Je rappelle aussi que le droit en vigueur prévoit déjà que les conducteurs de véhicules ayant provoqué un homicide involontaire sont punis par des peines plus fortes que celles résultant du droit commun.
Ce renforcement des peines pour les propriétaires et les détenteurs irresponsables de chiens était très attendu par nos compatriotes. Les blessures provoquées par ces chiens seraient aussi punies de peines renforcées, tout comme celles qui sont causées par les conducteurs.
Tout en partageant les objectifs de ce dispositif qui manquait dans notre droit, je vous proposerai un sous-amendement de précision, qui devrait permettre de mieux l'insérer dans notre code pénal, les peines prévues étant alignées sur celles qui sont applicables aux conducteurs de véhicules auteurs d'un homicide involontaire ou de blessures.
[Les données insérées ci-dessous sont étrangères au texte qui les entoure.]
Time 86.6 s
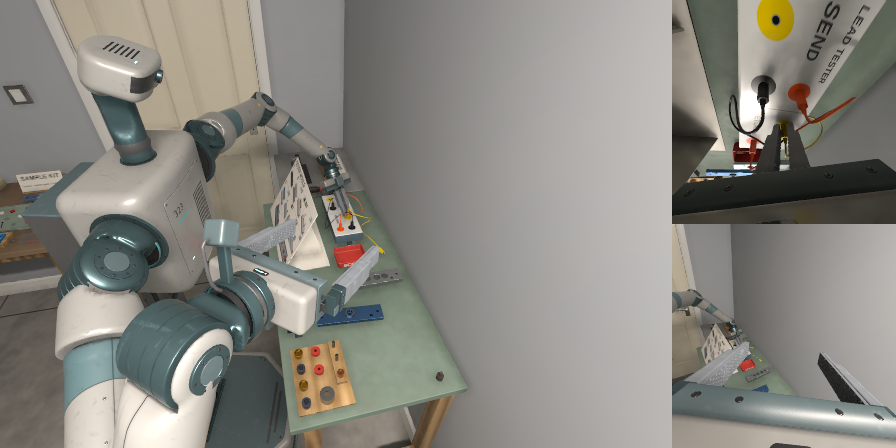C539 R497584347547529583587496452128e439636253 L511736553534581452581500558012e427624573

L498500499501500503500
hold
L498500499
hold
Madame le ministre, la commission des lois partage votre volonté de mieux lutter contre le phénomène des chiens dangereux. C'est pourquoi, sous réserve de ces observations et des amendements qu'elle vous soumet, la commission des lois vous propose, mes chers collègues, d'adopter le projet de loi renforçant les mesures de prévention et de protection des personnes contre les chiens dangereux.